「フリップネタがもはやプレゼン」東大卒芸人・石井てる美「自分の殻破れずウケない」葛藤と支え合った平野ノラの存在
東大からマッキンゼーを経てお笑い芸人になった石井てる美さん。経歴だけ見ればインテリ芸人の装いかと思いきや、本人には「バカバカしいことをして人を笑わせたい」という思いがありました。(全3回中の3回) 【写真】大親友・平野ノラさんとの「バブル感半端ない」2ショットほか(全15枚)
■お笑いの舞台なのにプレゼン口調で話してしまい ── 大手コンサルティング会社のマッキンゼーを辞めてお笑いの道へと踏み出す、勇気ある決断をしました。でも、芸人として手ごたえがなかなか得られず、苦しい時代を経験されたそうですね。
石井さん:ワタナベエンターテインメントのお笑い養成所で1年間学びましたが、卒業時の事務所所属オーディションで不合格になってしまったんです。養成所を卒業したからといって全員がそのまま事務所に所属できるわけではなく、入れるのは1~2割。私は、ただの「自称ひょうきん野郎」でしかなく、お笑い芸人としてはまだカタチになっていなかったんです。当時を振り返ると、舞台で自分をさらけ出せていませんでした。 ── 何かがストッパーになっていたのでしょうか?
石井さん:人前に立つと、この世界にくる前に社会人として働いていたときのような「よそいきの自分」のスイッチが入ってしまい、舞台でなかなかはじけられなかったんです。当時、フリップネタをやっていたのですが、「え~、では、いまから始めさせていただきます」と、まるでプレゼンでもするかのような堅苦しさでした。舞台上でお客さんの目が見られないし、自分の殻を破ることができませんでした。 ── 殻を破れなかったのは、ご自分としてはなぜだと思われますか?
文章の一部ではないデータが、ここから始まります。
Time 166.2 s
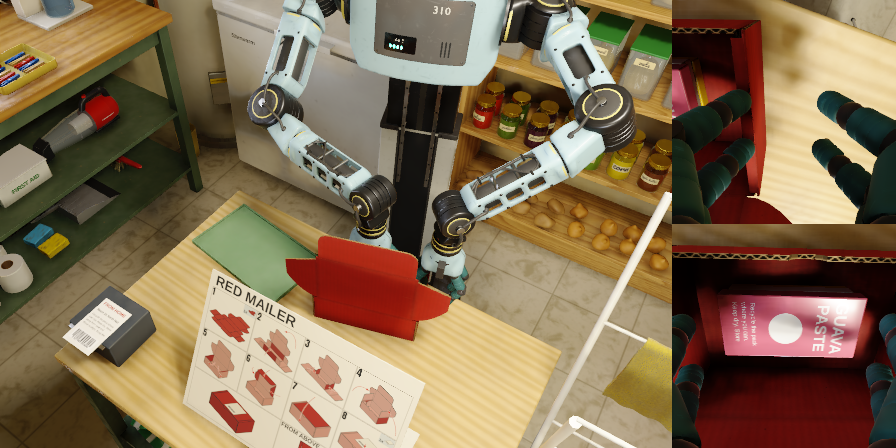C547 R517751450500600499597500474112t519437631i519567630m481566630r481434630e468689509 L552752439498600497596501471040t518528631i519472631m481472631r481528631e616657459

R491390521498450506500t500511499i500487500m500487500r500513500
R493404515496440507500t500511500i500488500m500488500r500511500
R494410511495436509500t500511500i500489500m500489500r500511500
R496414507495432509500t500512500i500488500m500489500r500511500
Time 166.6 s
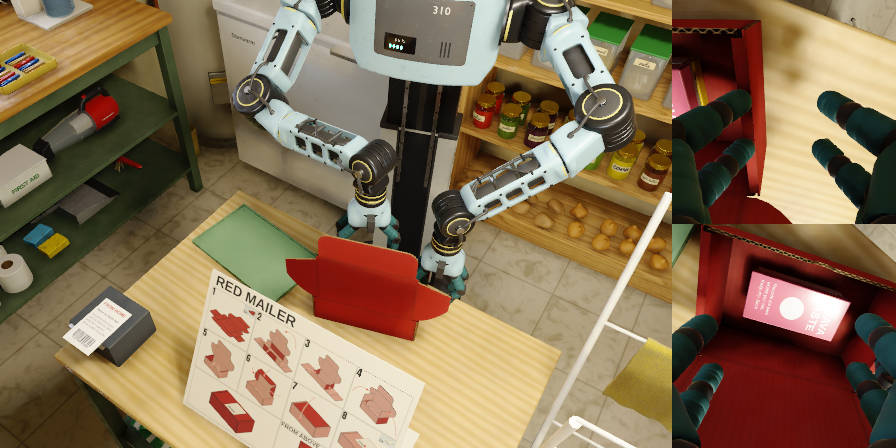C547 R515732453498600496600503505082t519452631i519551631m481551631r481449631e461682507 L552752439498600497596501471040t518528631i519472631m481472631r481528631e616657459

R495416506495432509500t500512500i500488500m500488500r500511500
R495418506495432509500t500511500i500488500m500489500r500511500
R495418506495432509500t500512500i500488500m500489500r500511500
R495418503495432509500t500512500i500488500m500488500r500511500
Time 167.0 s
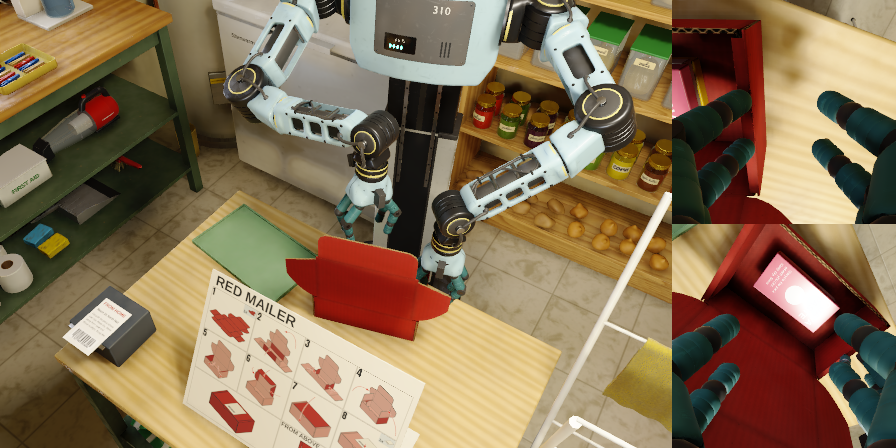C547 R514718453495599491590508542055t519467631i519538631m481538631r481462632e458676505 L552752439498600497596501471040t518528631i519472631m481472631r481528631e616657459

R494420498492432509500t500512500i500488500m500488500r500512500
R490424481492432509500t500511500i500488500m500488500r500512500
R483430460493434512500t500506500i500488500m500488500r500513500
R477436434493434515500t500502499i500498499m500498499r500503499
石井さん:当時はまだ、「お笑いのネタってこんな感じだよね」と、一生懸命それらしく振る舞っていただけで、自分の内側から湧き出てくるものを表現するだけのスキルが伴っていなかったんです。だから、気持ちものっかっていないし、何も伝わらない。友だちを笑わせるときのままの自分でステージに立てばいいのに、当初はそれができませんでした。 自分らしさを発揮したネタを作りたいけれど、どうやって表現すればいいのかわからない。やりたいことがあるのにカタチにできないもどかしさで、悶々とした時期が4~5年ほど続き、出口の見えないトンネルをさまよい歩く感じでした。過度なプレッシャーから心身に不調をきたして、会社を辞めたマッキンゼー時代よりつらかったかもしれません。